Rationing healthcare is the only option left once the idealistic set of demands have vastly exhausted all possible means of supply via tax funding. Hardly surprising when the thing was set up in the 1940s - a universe away from how we now live. The NHS defies basic economic principles when coupled with the human propensity to take every advantage of 'something for nothing' (or, more accurately, 'something we've paid for and will get our fill goddamit', like some Harvester all-you-can-eat salad cart).

And that's not even mentioning the hangers-on who refuse to stop sucking on the taxpayer teat, such as these scroungers.

I know what you may be thinking but, hey, don't shoot the messenger. Smokers and fatties are just easy targets, and this Herts cock up won't deter them for long. They'll learn to differentiate between their arse and their elbow soon, and launch the same kind of restrictions on the next unapproved set of 'clients' in their list, probably citing the 'successful' exclusion of smokers and the overweight as a precedent.

And so on, and so on.

At the moment, it's just those who enjoy baccy and/or a burger who are wondering why they are paying taxes for something they're not allowed to derive benefit from. Once other groups start seeing that their money is being taken by force, and that they aren't entitled to anything as a result, that'll be it for the NHS. A future of arguing over entitlement criteria, court cases, and claims for NI repayments. It only takes one award and the walls come tumbling down.

It's staggering that those who make their living from our taxes - for the purpose of fixing us when we're ill, no matter our circs as is their boast - can't see how the denial of the end result can possibly lead to anything else but the end of the NHS they see as sacrosanct.

That's what invariably happens when you kill your golden goose, y'see?


9 comments:

Anonymous said...

Just wondering Dick where on earth those bastards did find a legal basis to promote smth like this!

Anonymous said...

"Once other groups start seeing that their money is being taken by force, and that they aren't entitled to anything as a result, that'll be it for the NHS. A future of arguing over entitlement criteria, court cases, and claims for NI repayments. It only takes one award and the walls come tumbling down."


Yes - bring it on! It will be just like the master tobacco settlement case over in the US that burdened the tobacco companies and led to the advertising ban, smoking bans and censorship - only in reverse this time - against people like the NHS, CRUK, ASH and the like - buried in an avalanche of court settlements, none of it running in their favour either.

So yes, quite well, do bring it on, the sooner the better I say.

Leg-iron said...

I see the Kray twins's economic model is alive and well.

"Give us money and we won't kill you, but expect nothing in return."

NI is a protection racket. Always has been, the only difference is that they aren't pretending any more.

The NHS is finished. There's nothing worth saving in there now.

As for the 'moderate doctors who aren't like this', they have never spoken out therefore they do not exist. Shut it all and let them tout their wares on the free market.

Anonymous said...

So when are they going to stop treating those who acquired HIV, despite knowing the high-risk of their chosen sexual activity ?

When they do that, they may gain some legitimacy in restricting treatment for smokers and the obese, but not before.

james said...

I'd missed that ban. The implications (of a government choosing who 'deserves' health care and who doesn't) are bloody scary.

Frank said...

The way the NHS was and is set up, there's no legitimacy in denying anybody treatment for anything.
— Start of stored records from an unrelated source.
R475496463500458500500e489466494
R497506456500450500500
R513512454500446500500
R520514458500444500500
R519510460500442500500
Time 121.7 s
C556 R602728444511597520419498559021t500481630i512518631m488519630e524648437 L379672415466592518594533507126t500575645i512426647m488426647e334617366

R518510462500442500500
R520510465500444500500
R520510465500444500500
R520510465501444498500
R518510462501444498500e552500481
If the only way it can be afforded is by restricting treatment for any reason other than medical danger, it's finished.

nisakiman said...

I can see us reaching the point where the NHS won't be treating anybody anymore, but will exist just to sustain "preventative medicine" (as covered by Frank Davis in his blog) and all the hangers-on like ASH, Alcohol Concern et al. Oh, and the managers and their minions, of course.

Anonymous said...

NHS.
National Hoax System.

Roger Thornhill said...

Question: Did the NHS actually live its practicality?